Wednesday, November 16, 2005

Ibanez: Hurricane Wilma 'awesome'

10/31/2005
Raul Ibanez spent much of Monday returning phone calls that had gone unanswered for more than a week.
"Sorry it took so long to get back to you," the Mariners outfielder/designated hitter said, "but this is the first day we've had phone service since the hurricane."
Ibanez, calling from a cell phone while driving through the neighborhood ravaged by Hurricane Wilma the previous weekend, described the damage done to the area near his home in Miramar, Fla.
"The neighborhood is trashed," he said. "I'm driving down a street and there about a dozen trees -- big trees -- that had to be cut in half. A lot of old trees are uprooted and there are concrete power poles that are 30- to 40-feet high broken in half."
Electricity returned to the area Saturday and schools reopen Tuesday.
Ibanez, a Florida resident most of his life, said he never has seen anything like this.
"It's incredible. I remember Hurricane David in 1977, but I was just a kid," he said. "That was a bad storm. This one was much worse."
Ibanez said he, his pregnant wife, Teryvette, and their two children remained in their house during the hurricane "and hoped the shutters did what they are designed to do -- withstand winds up to 150 miles per hour."
The house received some structural damage and two cars "got beat up pretty good," but everyone made it through the hurricane unscathed.
Wilma definitely made her presence felt.
"You know it's coming, and all you can do it sit there and bear it," Ibanez said. "We started feeling the wind gusts about 12 hours before the storm. The actual pounding started about 5:30 in the morning and lasted until about 1 or 2 in the afternoon.
"The eye of the storm passed right over us, and it was really surreal," he added. "All of a sudden it gets real calm for awhile, and you start getting pounded by the wind again and feel the house shake. It was a pretty awesome thing to be a part of, actually."
Having one house damaged is bad enough. Ibanez suffered a double-whammy.
"We had just bought another place and were in the process of putting this one up for sale," he said. "Both houses got hit, but the second one, in Miami, is a lot better off. A tree fell in the pool, but that has been cleaned up. We'll be moved in by Thanksgiving."
Some three months later, the third Ibanez child will be born.
"It's a girl, but we haven't picked a name yet," he said. "It won't be Wilma."

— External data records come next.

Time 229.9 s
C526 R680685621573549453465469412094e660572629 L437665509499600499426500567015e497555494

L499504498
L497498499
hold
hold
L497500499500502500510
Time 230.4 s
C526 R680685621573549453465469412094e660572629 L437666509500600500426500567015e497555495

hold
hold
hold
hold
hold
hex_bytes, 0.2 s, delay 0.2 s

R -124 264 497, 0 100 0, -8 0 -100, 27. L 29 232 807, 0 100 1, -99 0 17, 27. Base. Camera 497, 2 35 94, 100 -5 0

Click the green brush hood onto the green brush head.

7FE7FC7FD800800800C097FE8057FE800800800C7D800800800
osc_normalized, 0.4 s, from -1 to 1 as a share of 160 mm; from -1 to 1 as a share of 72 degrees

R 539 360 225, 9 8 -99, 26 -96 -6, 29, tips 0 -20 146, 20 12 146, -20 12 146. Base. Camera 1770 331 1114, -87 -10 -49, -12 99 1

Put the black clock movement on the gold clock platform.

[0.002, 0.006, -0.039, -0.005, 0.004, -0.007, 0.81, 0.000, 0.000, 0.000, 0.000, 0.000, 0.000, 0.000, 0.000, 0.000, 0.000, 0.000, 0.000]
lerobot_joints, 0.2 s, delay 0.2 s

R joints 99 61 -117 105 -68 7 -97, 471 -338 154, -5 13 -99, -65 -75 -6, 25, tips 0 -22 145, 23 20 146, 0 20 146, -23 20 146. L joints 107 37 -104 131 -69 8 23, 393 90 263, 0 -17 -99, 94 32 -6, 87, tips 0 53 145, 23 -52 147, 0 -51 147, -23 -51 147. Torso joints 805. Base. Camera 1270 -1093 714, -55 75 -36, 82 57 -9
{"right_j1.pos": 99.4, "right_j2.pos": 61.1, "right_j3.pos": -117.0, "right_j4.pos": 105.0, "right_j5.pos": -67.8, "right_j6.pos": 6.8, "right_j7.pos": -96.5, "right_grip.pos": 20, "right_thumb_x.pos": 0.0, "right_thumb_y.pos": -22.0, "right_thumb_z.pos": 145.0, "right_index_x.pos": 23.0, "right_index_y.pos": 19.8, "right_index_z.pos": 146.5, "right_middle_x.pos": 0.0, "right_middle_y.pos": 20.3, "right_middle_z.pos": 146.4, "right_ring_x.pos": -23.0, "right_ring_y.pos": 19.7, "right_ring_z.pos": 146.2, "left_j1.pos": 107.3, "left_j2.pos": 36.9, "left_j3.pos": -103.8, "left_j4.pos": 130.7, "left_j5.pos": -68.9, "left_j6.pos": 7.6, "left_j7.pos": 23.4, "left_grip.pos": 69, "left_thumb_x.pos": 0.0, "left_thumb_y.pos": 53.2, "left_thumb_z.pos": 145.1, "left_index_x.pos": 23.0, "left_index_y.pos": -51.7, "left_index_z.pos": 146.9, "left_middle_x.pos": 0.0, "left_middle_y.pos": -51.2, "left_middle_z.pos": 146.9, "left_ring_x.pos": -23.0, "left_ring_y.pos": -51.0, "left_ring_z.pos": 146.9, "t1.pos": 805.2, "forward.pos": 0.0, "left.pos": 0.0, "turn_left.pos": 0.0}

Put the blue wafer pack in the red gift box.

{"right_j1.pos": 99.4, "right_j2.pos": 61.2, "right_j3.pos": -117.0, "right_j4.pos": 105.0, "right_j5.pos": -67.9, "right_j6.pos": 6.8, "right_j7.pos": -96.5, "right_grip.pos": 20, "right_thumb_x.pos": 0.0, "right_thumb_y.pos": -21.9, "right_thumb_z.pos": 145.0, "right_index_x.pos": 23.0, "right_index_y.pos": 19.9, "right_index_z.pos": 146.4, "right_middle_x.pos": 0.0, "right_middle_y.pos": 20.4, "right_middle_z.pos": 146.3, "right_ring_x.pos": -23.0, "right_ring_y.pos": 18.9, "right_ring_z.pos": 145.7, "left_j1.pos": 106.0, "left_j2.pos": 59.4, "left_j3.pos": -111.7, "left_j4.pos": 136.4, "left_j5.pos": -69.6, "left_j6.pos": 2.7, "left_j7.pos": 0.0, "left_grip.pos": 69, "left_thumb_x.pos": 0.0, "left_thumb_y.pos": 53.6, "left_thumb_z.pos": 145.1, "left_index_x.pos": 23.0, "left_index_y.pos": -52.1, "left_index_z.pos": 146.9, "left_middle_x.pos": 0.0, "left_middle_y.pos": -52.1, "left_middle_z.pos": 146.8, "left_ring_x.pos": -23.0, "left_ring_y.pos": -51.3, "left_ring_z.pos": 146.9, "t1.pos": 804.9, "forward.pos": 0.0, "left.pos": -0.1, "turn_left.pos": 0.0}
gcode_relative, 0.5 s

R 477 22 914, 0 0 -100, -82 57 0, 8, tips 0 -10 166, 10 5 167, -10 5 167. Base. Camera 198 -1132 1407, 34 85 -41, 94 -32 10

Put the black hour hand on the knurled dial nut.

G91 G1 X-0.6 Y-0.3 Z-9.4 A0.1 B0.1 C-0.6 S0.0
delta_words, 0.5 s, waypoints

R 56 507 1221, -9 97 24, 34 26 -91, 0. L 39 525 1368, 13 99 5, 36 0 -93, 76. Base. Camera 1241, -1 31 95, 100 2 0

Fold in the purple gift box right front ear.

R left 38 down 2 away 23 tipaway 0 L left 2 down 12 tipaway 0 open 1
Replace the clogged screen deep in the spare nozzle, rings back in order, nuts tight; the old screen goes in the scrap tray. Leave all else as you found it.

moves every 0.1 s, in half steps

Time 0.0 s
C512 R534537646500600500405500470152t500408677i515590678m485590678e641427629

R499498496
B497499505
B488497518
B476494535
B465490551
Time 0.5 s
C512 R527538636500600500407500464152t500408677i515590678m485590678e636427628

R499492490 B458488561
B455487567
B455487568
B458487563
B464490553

As for the phone call he was returning, Ibanez gave his full support to the hiring of batting coach Jeff Pentland, his hitting coach in Kansas City in 2002 when he batted .294, hit 24 home runs and drove in a career-best 103 runs.
Ibanez was one of the Mariners' top hitters last season, batting .280 with 20 home runs and 89 RBIs.
"I am fired up about that," he said. "Jeff is a good hitting coach. He's a highly intelligent man and thinks outside the box, which I like, suggesting a lot of stuff that might seem unorthodox but works."
"He's big on situational hitting and has some excellent ideas on how to execute. He doesn't just tell you to do it, but he tells you how to do it. He's awesome and his two best qualities are his work ethic and honesty."